At the advanced age of twenty-seven, Hollis entered medical school. Deep in the rigorous program at Madison, Hollis had scant time for any life, never mind a social life. Prospective surgeons on old nighttime soap operas had more sex in a one-hour episode than Hollis had in a semester. Her most significant relationship at that time wasn’t a love affair of the usual kind: It began nearly six years later, when Hollis represented the UW–Madison Burn Center at a conference in London. After Livingston spoke on the dental implications in future of full-face transplant, Hollis waylaid him, voracious for more. Livingston’s wife, Gwen, still told the story of calling Livingston once at midnight after the conference banquet would have been hours over, then five times between one and four in the morning, after which she decided there had been a mishap and began calling the various trauma units, starting with Livingston’s own. She was shocked to hear that her husband was indeed there, unhurt and deep in conversation over tea with a very pretty American, who was not hurt either.
The fellowship post from St. Charles and Kings, Livingston liked to joke, nearly beat Hollis back to Wisconsin. After all the years since, a confirmed and contented expat, and Sidney, her husband, and the boys, when the offer came from Chicago for Hollis to be the one to found the first clinic dedicated entirely to face and limb transplants, she was surprised by the force of her desire to continue to expand the boundaries of this hopeful technology. She was surprised, even more, by the yearning, which ambushed her like an alarm through broken glass, to be home. The boxes made their final trans-Atlantic crossing.
“Look what she is doing,” Hollis now said to Eliza.
“These are my facial nerves,” Sicily was telling Polly, placing the thumb and finger of one hand on spots on her cheeks, just below the ears. “They say you can’t remember feelings, but I dream about my great-uncle letting me hold a duckling once and how its feathers felt on my cheek.” She placed both hands over her mouth. “The fifth cranial nerve has upper and lower divisions.
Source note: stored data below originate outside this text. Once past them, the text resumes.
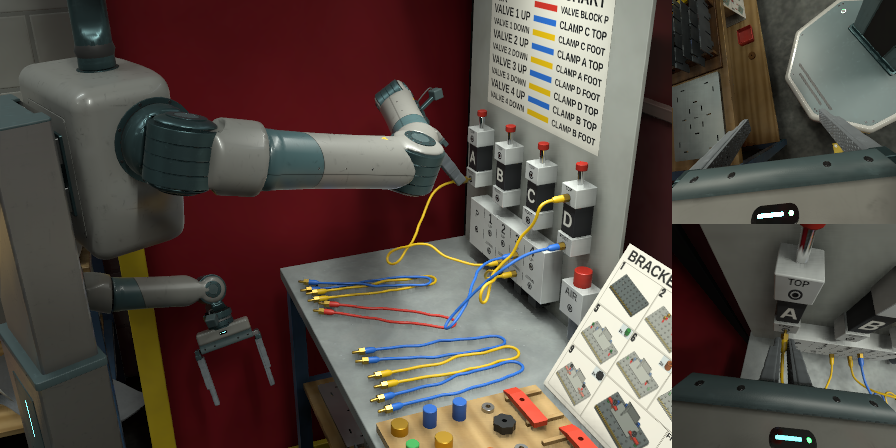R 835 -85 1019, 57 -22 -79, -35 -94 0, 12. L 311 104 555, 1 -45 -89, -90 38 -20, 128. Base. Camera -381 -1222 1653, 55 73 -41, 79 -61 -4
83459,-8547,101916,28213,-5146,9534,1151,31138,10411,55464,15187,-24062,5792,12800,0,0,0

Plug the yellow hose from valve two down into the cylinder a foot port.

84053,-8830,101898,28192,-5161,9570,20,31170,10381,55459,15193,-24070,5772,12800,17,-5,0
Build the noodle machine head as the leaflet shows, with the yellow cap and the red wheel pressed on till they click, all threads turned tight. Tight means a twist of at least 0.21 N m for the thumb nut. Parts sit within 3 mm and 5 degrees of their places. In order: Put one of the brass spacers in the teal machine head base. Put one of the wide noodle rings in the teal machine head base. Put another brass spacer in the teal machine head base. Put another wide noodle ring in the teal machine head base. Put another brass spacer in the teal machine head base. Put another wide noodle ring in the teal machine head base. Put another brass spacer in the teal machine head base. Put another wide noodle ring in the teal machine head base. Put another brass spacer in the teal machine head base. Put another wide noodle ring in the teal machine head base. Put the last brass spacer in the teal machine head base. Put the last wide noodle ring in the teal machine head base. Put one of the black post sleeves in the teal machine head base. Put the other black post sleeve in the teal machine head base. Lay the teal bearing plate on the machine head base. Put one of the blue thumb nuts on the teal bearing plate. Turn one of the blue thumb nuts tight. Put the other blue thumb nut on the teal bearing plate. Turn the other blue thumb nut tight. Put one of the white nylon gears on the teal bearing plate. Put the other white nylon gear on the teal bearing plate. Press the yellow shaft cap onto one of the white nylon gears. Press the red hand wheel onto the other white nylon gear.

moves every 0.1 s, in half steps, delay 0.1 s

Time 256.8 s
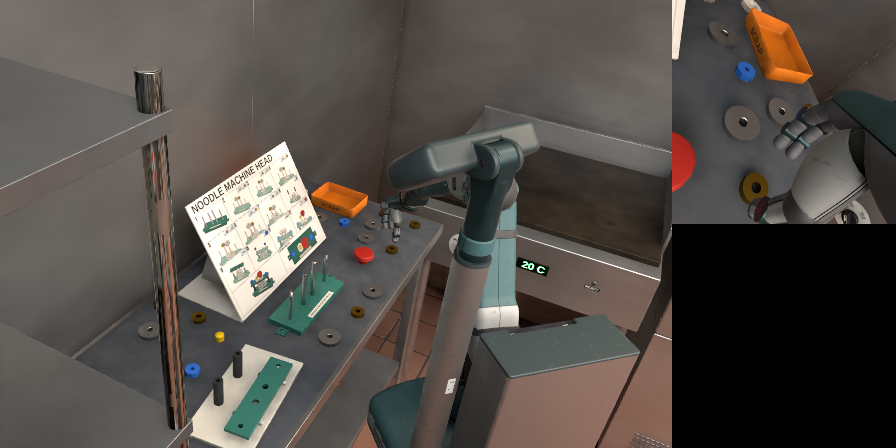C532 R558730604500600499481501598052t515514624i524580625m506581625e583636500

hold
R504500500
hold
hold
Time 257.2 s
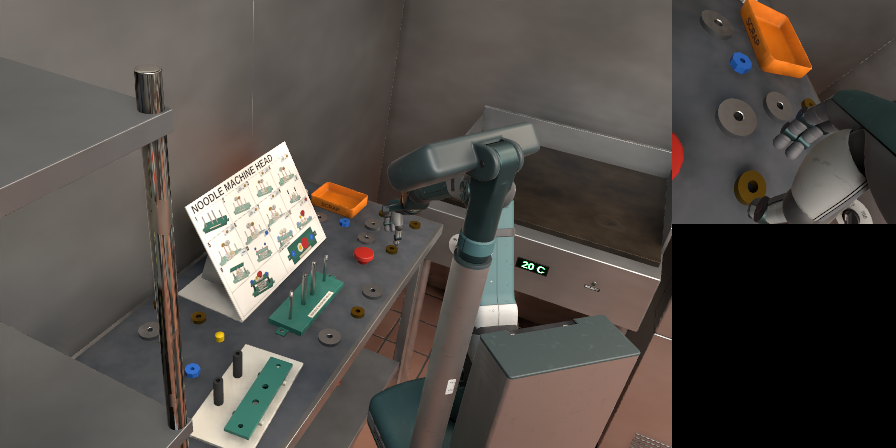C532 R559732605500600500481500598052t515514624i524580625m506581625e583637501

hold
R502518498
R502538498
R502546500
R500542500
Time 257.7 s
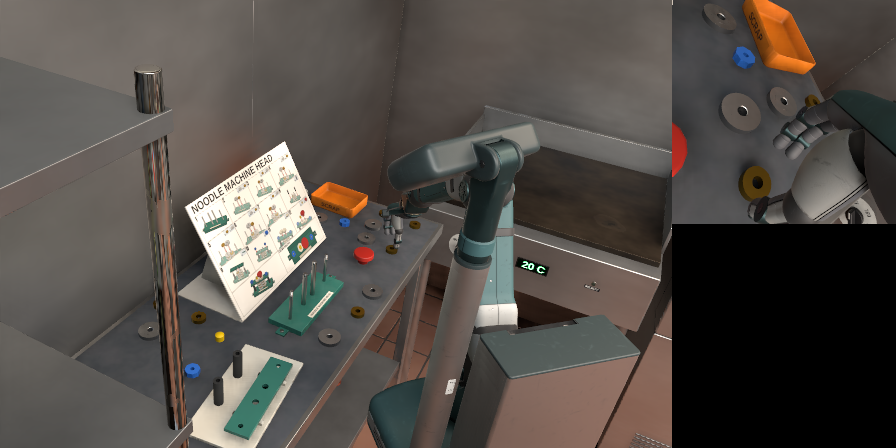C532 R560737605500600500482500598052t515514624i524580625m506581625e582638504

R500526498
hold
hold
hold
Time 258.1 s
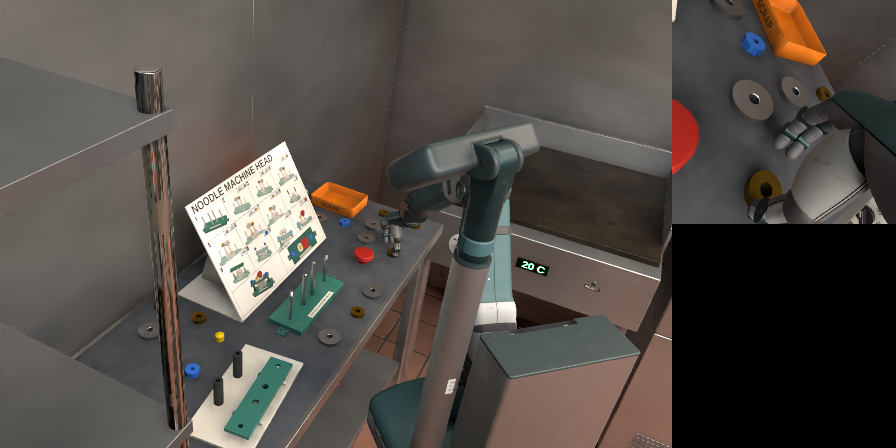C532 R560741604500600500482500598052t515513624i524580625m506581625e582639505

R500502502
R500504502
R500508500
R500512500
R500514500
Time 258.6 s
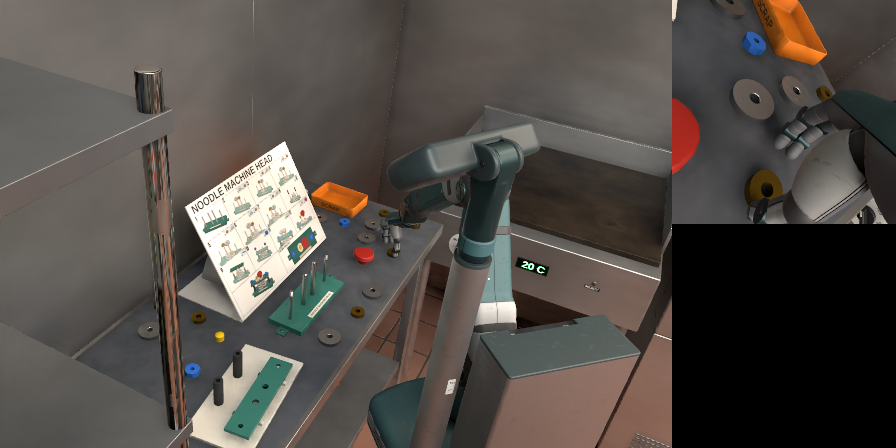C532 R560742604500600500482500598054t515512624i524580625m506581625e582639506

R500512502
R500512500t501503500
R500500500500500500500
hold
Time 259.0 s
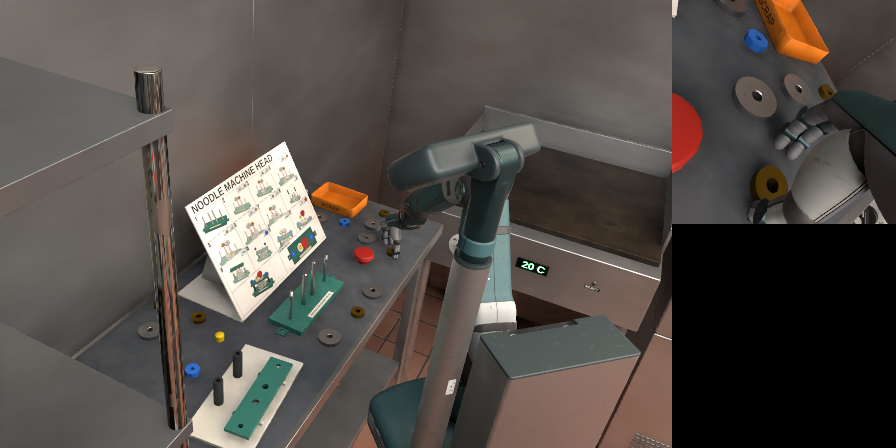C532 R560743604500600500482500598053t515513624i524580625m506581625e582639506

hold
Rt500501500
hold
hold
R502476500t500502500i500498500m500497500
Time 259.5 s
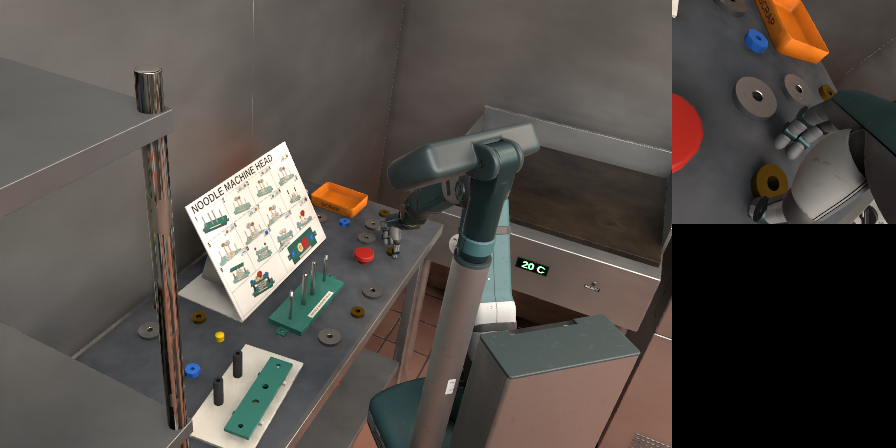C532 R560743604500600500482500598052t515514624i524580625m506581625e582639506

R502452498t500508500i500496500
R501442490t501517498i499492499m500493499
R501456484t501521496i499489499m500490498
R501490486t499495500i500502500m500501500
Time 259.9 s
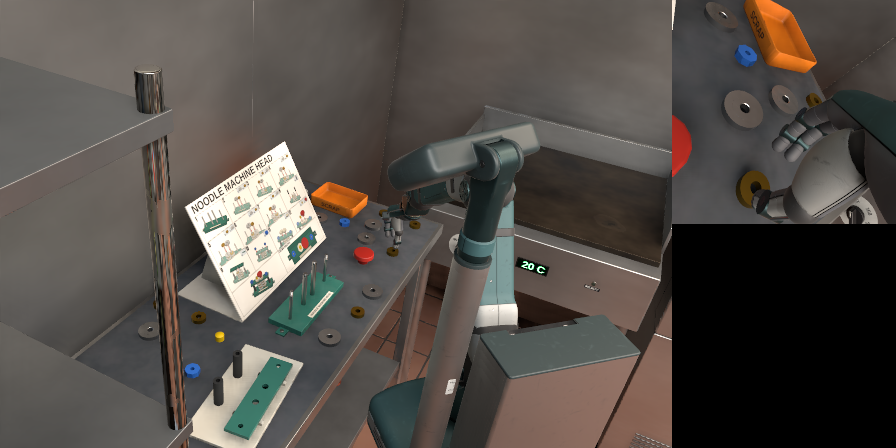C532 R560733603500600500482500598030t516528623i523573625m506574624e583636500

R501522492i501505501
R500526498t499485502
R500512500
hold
Do you have a husband, Polly? Or a boyfriend?”
Polly Guthrie nodded, and Eliza and Hollis could measure, in the slow tempo of the nod, the psychologist’s perplexity.
“The fifth facial nerve lets you feel him kiss you. But the seventh facial nerve lets you make that motion with your mouth—what do they say?”
“Puckering up,” Polly said.
“That’s it. You can kiss him back. I was thirteen when I got burned. I’d never been kissed,” Sicily said. “I’ve got strong heredity. My grandparents on both sides are well into their eighties and they’re going strong.” Sicily moved her hands down until she cradled the lower portion of the bulbous projection that was her chin. “I want to use the zygomaticus major and risorius muscles, with the help of the buccinator.”
Polly Guthrie nodded again.
“I’d give two years of my life to smile.”
“She knows what she wants,” Hollis said to Eliza. “Let’s transplant this young woman.”